Special care should also be given to any device that might allow a user to gain access to the network remotely. A good example of this type of device is a firewall that is installed in a branch office and configured to automatically establish a VPN to the main office. If the firewall were stolen, it would be relatively easy to create an environment that would establish the VPN to the home office without needing to know the password on the device or in any way modify the configuration.
The implication is that the person could gain access to your network from anywhere he or she wanted. This is particularly true when all branch offices are configured with the same VPN password—because changing the VPN password would require reconfiguring all of the devices.
There is no foolproof way to ensure that a server is always physically protected. Breakdowns in security always happen. Monitoring is necessary to ensure that unauthorized actions do not occur with the server.
You may already have the most basic kind of monitoring in place on your network. For intruders to attack the server, they will need to take it off the network, either by stealing it or rebooting it to their operating systems. By monitoring for servers that go offline, you can identify connectivity and stability problems as well as machines that may be targets.
Obviously, monitoring when a server is present and when it is not present is a good start, but it does not tell you who took the server. That is what video monitoring can do for you. Video monitoring uses digital video cameras to snap pictures of the individuals entering a room or approaching a server. There are a variety of devices that can perform this function.
These devices wait for a contact to be broken or until they detect motion. They then begin to take still images at the rate of a few per second and forward them to an e-mail account or an FTP server. The contacts they monitor are the same kind used in alarm systems. They can be any kind of contact that can be broken; they're typically small magnetic door switches that indicate when the door is open.
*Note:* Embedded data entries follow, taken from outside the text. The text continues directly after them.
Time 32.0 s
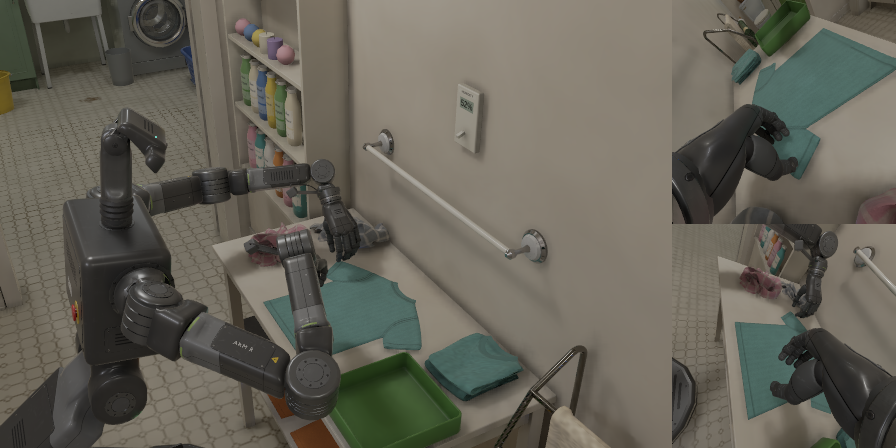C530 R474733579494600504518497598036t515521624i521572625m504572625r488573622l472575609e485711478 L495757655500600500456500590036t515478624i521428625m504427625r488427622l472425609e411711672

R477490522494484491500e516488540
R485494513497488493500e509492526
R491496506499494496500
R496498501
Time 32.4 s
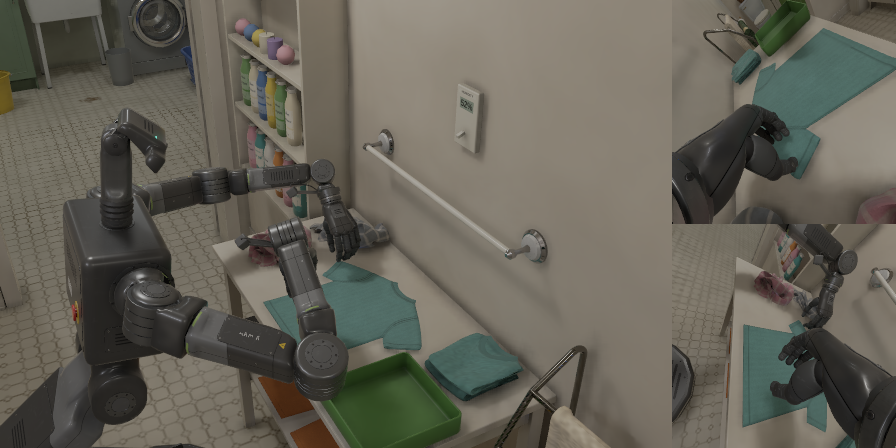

These devices use motion detection that is image-based. They use a complex analysis of the video they receive to determine whether there is any motion. This works surprisingly well in office environments where there isn't a lot of change in the image, but the motion detector can be fooled by shadows moving on the wall.
The most basic device is a simple camera like the Axis 2120 Camera. It supports all of the features I've discussed here and has a built-in Web site that can be used to see what the camera is looking at. On the higher end are devices such as the NetBotz WallBotz, which not only provide the features mentioned above but also provide environmental monitoring and notification. WallBotz, and its sibling RackBotz, monitor temperature, humidity, airflow, and audio level in addition to the video monitoring. The airflow monitoring can indicate when fans are failing to move enough air across the computers to ensure that they stay cool. The audio monitoring can be used to listen for errors that are not connected to the system, such as an alarm from the air conditioner that it is about to fail.
NetBotz also offers a centralized monitoring and reporting option that allows you to see the results of the environmental monitoring over time. This is something that can really help protect your computer systems from the stresses of poor environmental control.
Security goes beyond patches
Physical security is a critical component of your security plan, because a failure in physical security can quickly eliminate all the work done on the software side to secure the systems. Implementing a solid monitoring solution is essential in detecting problems with the physical access and in being able to create an audit log for those who have gained access to the server—rightfully or unrightfully.